Programmes / Doctorate and PhD Programmes / PhD in Business Law / Module descriptors
This module covers the underlying theory and forms of qualitative research approaches, and the methods and ethics as they apply to the context of the programme. This includes acquiring a critical and interpretive understanding of qualitative research approaches, theories and concepts, as well as methods and techniques that constitute the qualitative research realm.
This module is designed to enhance students’ ability to conduct doctrinal and empirical legal research. It helps students to identify and analyse relevant legal sources and to develop writing and methodological skills. It covers a wide range of legal methods, including doctrinal studies, empirical studies, and comparative studies. It trains students on arguing cases, examining legal texts and categorising their research.
This module concentrates on the development and design of students’ own research proposals, consisting of two main sections: firstly, developing the research question and objectives and designing the theoretical framework; secondly, designing the research methodology including the research approach, methods, instruments or information gathering guidelines, and method of results analysis.
This module aims to provide a thorough and advanced knowledge of the basic methods of doing business abroad. Topics to be covered include: sources of international commercial sales; English law and SOGA 1979; Incoterms; CIF and FOB contracts; 1980 Vienna Convention on International Sale of Goods; creation of the contract; incorporation of standard terms and transport obligations; transfer of risk and property; international joint ventures; internal and external relationship; commercial agency; assignment; international franchising and agencies abroad; regulation of international trade finance; international marketing operations; counter-trade; and mergers and acquisitions.
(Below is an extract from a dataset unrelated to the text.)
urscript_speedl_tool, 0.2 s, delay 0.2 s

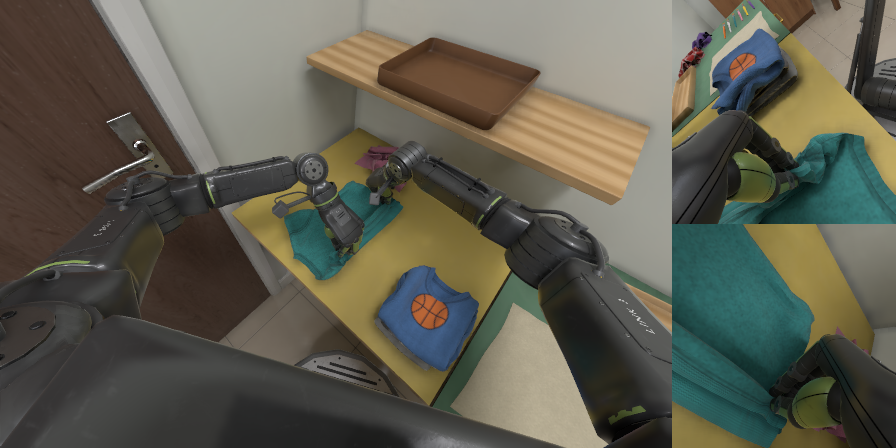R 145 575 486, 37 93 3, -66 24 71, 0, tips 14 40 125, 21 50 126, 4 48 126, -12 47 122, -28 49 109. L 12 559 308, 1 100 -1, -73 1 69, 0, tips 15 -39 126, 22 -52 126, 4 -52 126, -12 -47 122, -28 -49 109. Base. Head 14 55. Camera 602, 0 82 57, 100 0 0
The aim of the module is to develop a critical understanding of current and emerging developments in international investment law. The module will equip students with the knowledge and understanding about the various approaches to regulating foreign investment in a social, economic and political context. Topics to be covered include: sources of international investment law; the evolution of international investment law; theories relating to foreign investment; the regulation of foreign investment; the standards of protection under modern bilateral/multilateral investment treaties (BIT/MITs); and investor-state arbitration.
The module introduces students to the law and practice of commercial arbitration, mediation, adjudication and other alternative dispute resolutions. Topics to be covered include: arbitration agreement; arbitration tribunal; applicable laws; procedure and evidence issues; arbitration award; enforcement and recourse against awards; mediation; adjudication; and other alternative dispute resolution.
This module provides an advanced knowledge and higher level understanding of the law and practice relating to intellectual property rights. Intellectual property plays a vital role in the global economy. However, as the scope of protection expands to cover new subject matters, the protection of intellectual property also raises serious ethical and societal value issues such as the propertisation of genes and other biotechnological products under patent law. Topics to be covered include: the international patent system – the Paris Convention and the World Intellectual Property Organisation (WIPO); comparative patent law systems; the patent provisions of the TRIPS Agreement; patents; and access to medicine.